I lost my daughter to suicide aged 29. This has magnified irrepairable damage between my ex husband and I (her father). To this end we cannot be invited to family celebrations together due to the “toxic environment”. My long term partner says he “hates” my deceased daughter and I cannot forgive this abhorrence. We are in a loveless relationship but we are both trapped. I feel I have lost everything, I am so isolated and myself wish I were not here. I have an extremely dysfunctional birth family and do not see them. This suicide has destroyed everything I held dear.
I’m so sorry for the unbearable pain you’re going through. Losing your daughter in such a tragic way is something no one should ever have to endure, and it’s completely understandable that you feel isolated and overwhelmed by the aftermath. The loss of a child creates a ripple effect that touches every part of life, including relationships, and it’s heartbreaking to hear how it has further strained your connections with others.

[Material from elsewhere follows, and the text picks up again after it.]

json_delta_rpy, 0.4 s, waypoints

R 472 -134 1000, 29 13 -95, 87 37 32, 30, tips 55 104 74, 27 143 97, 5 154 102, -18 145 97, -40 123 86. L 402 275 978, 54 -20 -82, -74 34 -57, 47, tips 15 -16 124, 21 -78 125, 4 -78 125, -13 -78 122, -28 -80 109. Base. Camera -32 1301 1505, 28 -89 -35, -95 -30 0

The pain you feel is valid, and I want to remind you that you are not alone, even though it might feel that way right now. It’s okay to grieve not just for your daughter, but for the relationships and stability you’ve lost in the wake of her passing. It’s also okay to feel conflicted and angry about the way others in your life are responding to your grief. Your partner’s words are deeply hurtful, and you deserve compassion and understanding, especially now.
Please know that there are people and resources that can help. Talking to a grief counselor or joining a support group for parents who have lost children to suicide could provide a safe space where you can share your pain and connect with others who truly understand. You don’t have to carry this all on your own.

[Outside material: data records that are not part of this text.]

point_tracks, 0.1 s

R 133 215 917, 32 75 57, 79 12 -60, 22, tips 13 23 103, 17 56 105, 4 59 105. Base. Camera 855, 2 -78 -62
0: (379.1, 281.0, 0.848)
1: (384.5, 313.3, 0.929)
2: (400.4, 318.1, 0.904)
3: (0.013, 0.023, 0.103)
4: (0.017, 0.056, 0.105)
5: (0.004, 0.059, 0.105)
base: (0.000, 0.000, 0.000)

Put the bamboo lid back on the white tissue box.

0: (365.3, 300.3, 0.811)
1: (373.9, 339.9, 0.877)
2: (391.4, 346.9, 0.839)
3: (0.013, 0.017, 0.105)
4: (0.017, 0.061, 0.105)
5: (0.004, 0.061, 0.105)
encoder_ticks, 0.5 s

Even though it might feel impossible right now, you are still here, and that means there is hope for moments of peace and even joy in the future. Take things one small step at a time, and please be gentle with yourself. You’ve been through more than anyone should have to bear, and you are worthy of care, kindness, and support. If you ever feel like the weight is too much, reaching out to a crisis hotline could be a lifeline in those moments.
You are stronger than you feel right now, and even though it may seem unimaginable, healing—bit by bit—is possible. Please don’t hesitate to lean on others who can help you carry this burden. You are not alone, and you are deeply valued.

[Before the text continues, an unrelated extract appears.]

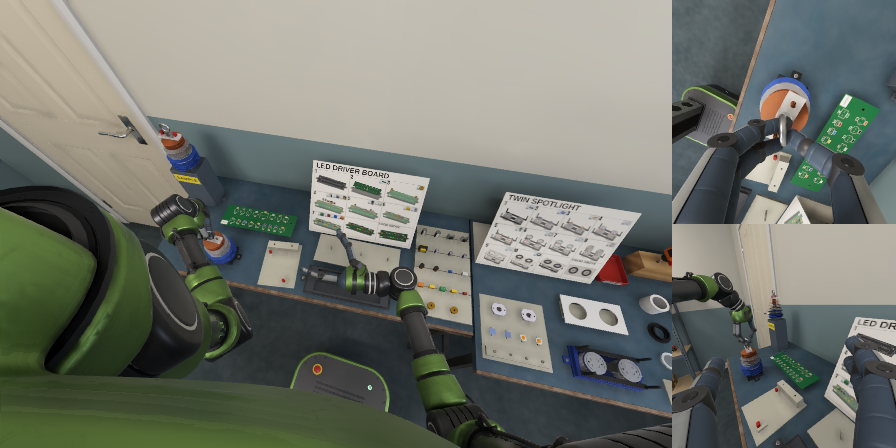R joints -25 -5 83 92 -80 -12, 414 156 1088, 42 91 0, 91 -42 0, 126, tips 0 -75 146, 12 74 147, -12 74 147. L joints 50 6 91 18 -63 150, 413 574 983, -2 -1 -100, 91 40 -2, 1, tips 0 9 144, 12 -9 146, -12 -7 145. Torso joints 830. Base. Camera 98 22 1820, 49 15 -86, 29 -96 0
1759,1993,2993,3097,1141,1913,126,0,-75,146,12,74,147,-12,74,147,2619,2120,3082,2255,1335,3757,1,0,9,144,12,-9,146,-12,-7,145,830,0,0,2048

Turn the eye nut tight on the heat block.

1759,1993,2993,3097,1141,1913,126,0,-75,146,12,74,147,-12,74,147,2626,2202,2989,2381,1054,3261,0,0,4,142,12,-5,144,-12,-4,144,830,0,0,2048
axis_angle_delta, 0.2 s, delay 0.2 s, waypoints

I am so sorry for everything that has happened to you and is happening now, but most of all for the tragic death of your child. Your situation seems desperate as your home is not a good place to be. I am so sorry. Your ex is grieving too, I hope you will be able to consider each other’s pain and grieve together rather than causing more pain. Your partner - I don’t know about that one. Mean thing to say, even if he feels anger about the suicide and the damage it has caused.
Hour by hour. Step by step. I agree with everything sweet Kalaila wrote.
May peace be with you.
Thank you both for your kind comments.